Problem: TMR completion timeout. ufshcd_tmc_handler() calls
         blk_mq_tagset_busy_iter(fn == ufshcd_compl_tm()), but since
         blk_mq_tagset_busy_iter() only iterates over all reserved tags and
         started requests, so ufshcd_compl_tm() never gets a chance to run.
Fix:     Call blk_mq_start_request() in __ufshcd_issue_tm_cmd().

Problem: Race condition in send/compl paths. ufshcd_compl_tm() looks for
         all 0 bits in the REG_UTP_TASK_REQ_DOOR_BELL and call complete()
         for each req who has the req->end_io_data set. There can be a race
         condition btw tmc send/compl, because req->end_io_data is set, in
         __ufshcd_issue_tm_cmd(), without host lock protection, so it is
         possible that when ufshcd_compl_tm() checks the req->end_io_data,
         req->end_io_data is set but the corresponding tag has not been set
         in the REG_UTP_TASK_REQ_DOOR_BELL. Thus, ufshcd_tmc_handler() may
         wrongly complete TMRs which have not been sent.
Fix:     Protect req->end_io_data with host lock.

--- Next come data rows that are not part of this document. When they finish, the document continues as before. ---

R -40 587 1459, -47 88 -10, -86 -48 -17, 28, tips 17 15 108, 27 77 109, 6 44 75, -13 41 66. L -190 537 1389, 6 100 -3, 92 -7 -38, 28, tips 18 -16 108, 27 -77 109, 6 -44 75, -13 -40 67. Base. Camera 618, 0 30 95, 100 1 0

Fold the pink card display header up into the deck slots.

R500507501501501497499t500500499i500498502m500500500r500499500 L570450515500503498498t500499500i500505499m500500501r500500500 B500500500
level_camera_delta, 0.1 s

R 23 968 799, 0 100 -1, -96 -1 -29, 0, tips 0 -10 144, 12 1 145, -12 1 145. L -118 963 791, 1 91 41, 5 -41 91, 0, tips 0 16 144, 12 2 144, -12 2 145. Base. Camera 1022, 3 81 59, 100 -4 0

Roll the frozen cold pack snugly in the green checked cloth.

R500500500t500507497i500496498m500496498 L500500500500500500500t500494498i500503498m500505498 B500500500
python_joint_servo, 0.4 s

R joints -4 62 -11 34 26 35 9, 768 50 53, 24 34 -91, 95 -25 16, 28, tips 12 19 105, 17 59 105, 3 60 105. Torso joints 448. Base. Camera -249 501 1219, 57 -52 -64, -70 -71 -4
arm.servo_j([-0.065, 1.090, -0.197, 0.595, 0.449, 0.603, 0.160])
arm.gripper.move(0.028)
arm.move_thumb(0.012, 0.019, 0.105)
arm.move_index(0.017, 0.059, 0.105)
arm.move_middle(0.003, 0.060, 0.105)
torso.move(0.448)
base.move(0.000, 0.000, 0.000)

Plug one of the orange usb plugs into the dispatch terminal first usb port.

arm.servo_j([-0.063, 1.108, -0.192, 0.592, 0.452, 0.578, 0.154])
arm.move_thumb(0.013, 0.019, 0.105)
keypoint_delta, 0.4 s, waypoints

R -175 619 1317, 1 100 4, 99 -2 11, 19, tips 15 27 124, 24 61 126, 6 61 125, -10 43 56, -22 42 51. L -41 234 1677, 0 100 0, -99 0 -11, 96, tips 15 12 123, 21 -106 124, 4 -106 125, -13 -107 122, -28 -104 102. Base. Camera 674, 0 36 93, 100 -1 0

And let ufshcd_compl_tm()
         only handle those tm cmds which have been completed instead of
         looking for 0 bits in the REG_UTP_TASK_REQ_DOOR_BELL.

Problem: In __ufshcd_issue_tm_cmd(), it is not right to use hba->nutrs +
         req->tag as the Task Tag in one TMR UPIU.
Fix:     Directly use req->tag as Task Tag.

Cc: Jaegeuk Kim <jaeg...@kernel.org>
Signed-off-by: Can Guo <c...@codeaurora.org>
---

Change since v1:
- Typo fixed

This change is based on Jaegeuk's change - 
https://git.kernel.org/mkp/scsi/c/eeb1b55b6e25

---
 drivers/scsi/ufs/ufshcd.c | 71 +++++++++++++++++++++++++----------------------
 1 file changed, 38 insertions(+), 33 deletions(-)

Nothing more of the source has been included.